In 2017, there is something profoundly stupid about dating.
It may not be specific to this year, of course. Perhaps this soul-sucking, speed-dating, pretend-not-to-really-care exercise has been around for a while now. Maybe the idea that we should date people completely unworthy of our time and attention – all while discarding those who show signs of caring – isn’t such a new phenomenon.
But my recent, forced entry into the disappointing world of modern dating has given me a look at something I haven’t been able to experience before – and, boy, have I missed out.
What I’m seeing in this foreign and unsettling place is that endless choices via dating apps are worsening, not improving, the quality of people we end up choosing to spend our time with.
With the comfort that we can keep swiping without any real consequence, we concoct an image of who the perfect partner is, and we are led to believe that our now-unlimited pool of options will lead us to that person.
We fool ourselves into thinking there is such a thing as perfect, and we become convinced that good people with inevitable flaws aren’t worth our time even if they deserve a chance.
We find reasons to discard the good – they’re too short, too nice, act like they care too much – in search of the perfect.
Then, when the “perfect” person we matched with on Tinder ends up being a grade-A piece of trash, we wonder what in the hell went wrong.
What’s wrong is that too many people are searching for something that doesn’t exist, and they’re getting burned, instead of seeing what’s often right in front of them.
Don’t get me wrong – I’m not in the business of trying to convince people to settle for something less than they deserve or want.
We all deserve to be happy.

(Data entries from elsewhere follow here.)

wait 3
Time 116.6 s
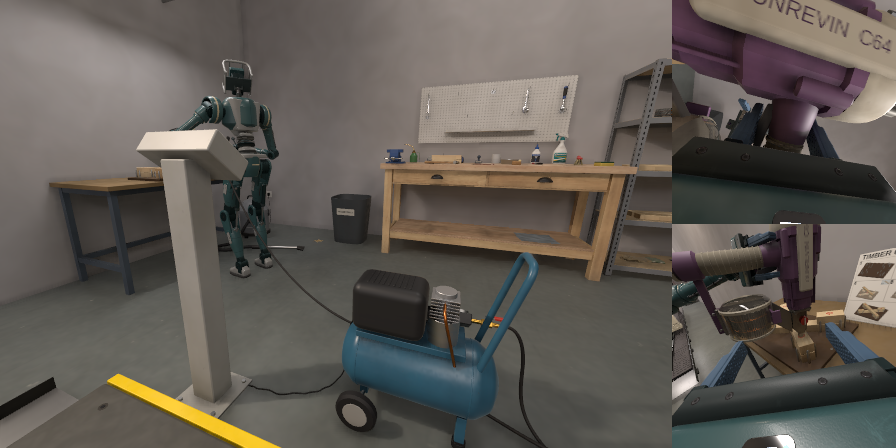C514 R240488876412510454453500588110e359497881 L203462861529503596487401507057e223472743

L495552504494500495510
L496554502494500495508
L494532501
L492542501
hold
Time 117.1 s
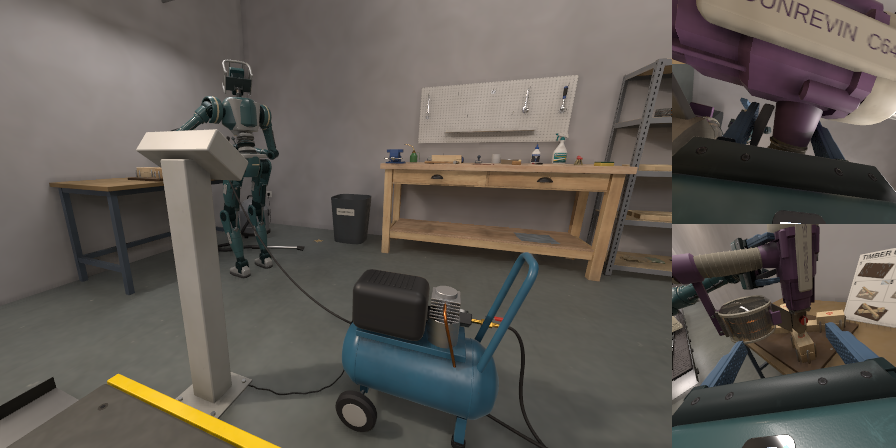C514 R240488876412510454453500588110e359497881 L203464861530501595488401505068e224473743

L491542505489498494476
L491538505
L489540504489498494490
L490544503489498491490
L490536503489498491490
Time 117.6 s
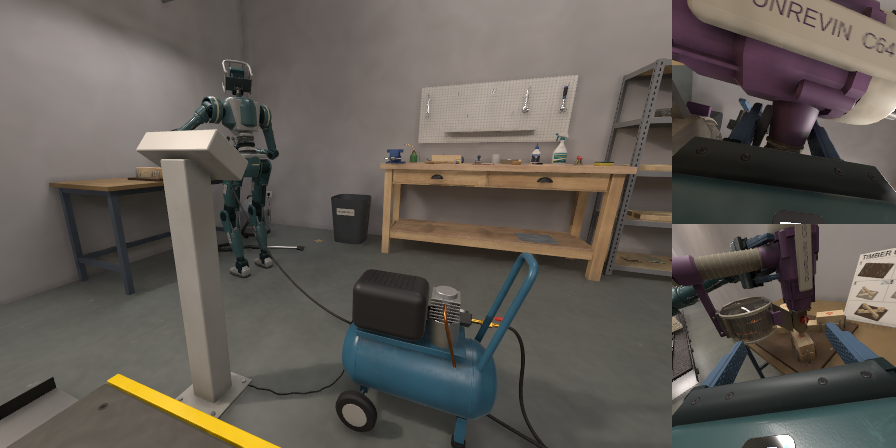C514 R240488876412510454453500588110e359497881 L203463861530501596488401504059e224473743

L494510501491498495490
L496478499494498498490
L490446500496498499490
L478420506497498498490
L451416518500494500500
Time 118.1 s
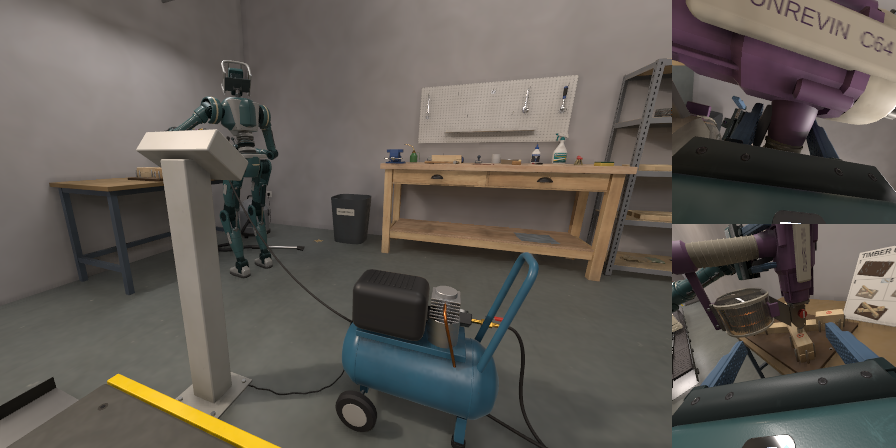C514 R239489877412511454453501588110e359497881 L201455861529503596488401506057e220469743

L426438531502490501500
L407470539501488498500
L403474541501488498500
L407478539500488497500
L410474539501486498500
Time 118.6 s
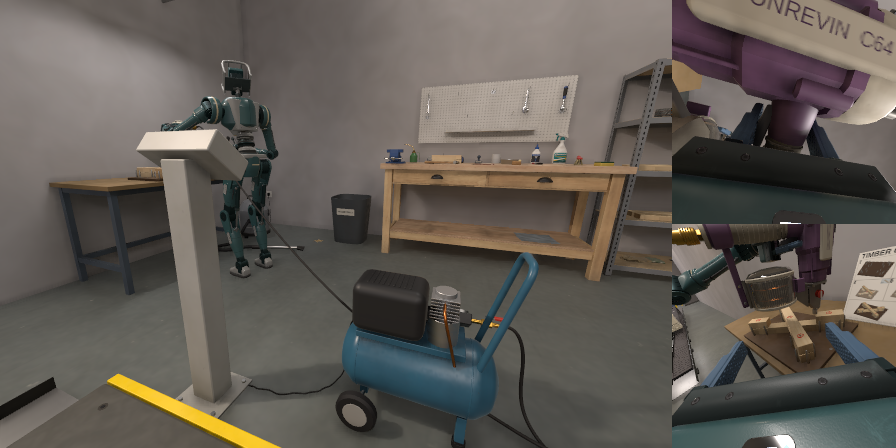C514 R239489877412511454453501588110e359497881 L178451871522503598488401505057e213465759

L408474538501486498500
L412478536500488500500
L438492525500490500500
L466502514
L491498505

We all deserve to find someone that loves us the way we need to be loved and cares for us the way we need to be cared for.
But in this modern world of dating, it’s often the most genuine people who get thrown under the bus because they aren’t perfect and don’t pretend to be, while the assholes of the world – those good at putting on a show and saying all the right things – have the most success.
There is no way to say all of this without sounding like the guy who wants to change the rules because he’s losing the game, but that doesn’t mean the game doesn’t still suck.
We can all do so much better, both for ourselves and for each other, if we just kick our collective habit of thinking we need everything to be flawless right here, right now.
If you’re sick of getting hurt, if you’re cynical about love, if you wonder why you keep striking out, then I have a novel piece of advice for you: Stop doing what you’re doing and get back to the basics.
Find someone who listens, who you enjoy spending time with, someone you trust, someone who makes you laugh, someone you can rely on – someone who’s entire appeal doesn’t disintegrate upon ten minutes of casual inspection.
I get that these things aren’t sexy, and they may not catch your eye when you’re swiping through your phone at midnight – but they’re true things. They’re what make real and lasting relationships.
We’ve got to stop letting the perfect be the enemy of the good. Perfect doesn’t exist, and it’s often just when we think we’ve found it that we get hurt the most.
So, please, put down your phone. Give the swiping a rest for just a moment. Look around. There is so much good right in front of us , good that we take for granted.
Each day we spend ignoring it, while we pursue some perfection that never comes, is a day we can’t get back.
Let’s stop rewarding those who are good at playing a game and start searching for those who are simply good.
Maybe then we can instill just a little bit more meaning in what has become the hollow and depressing exercise of dating in 2017.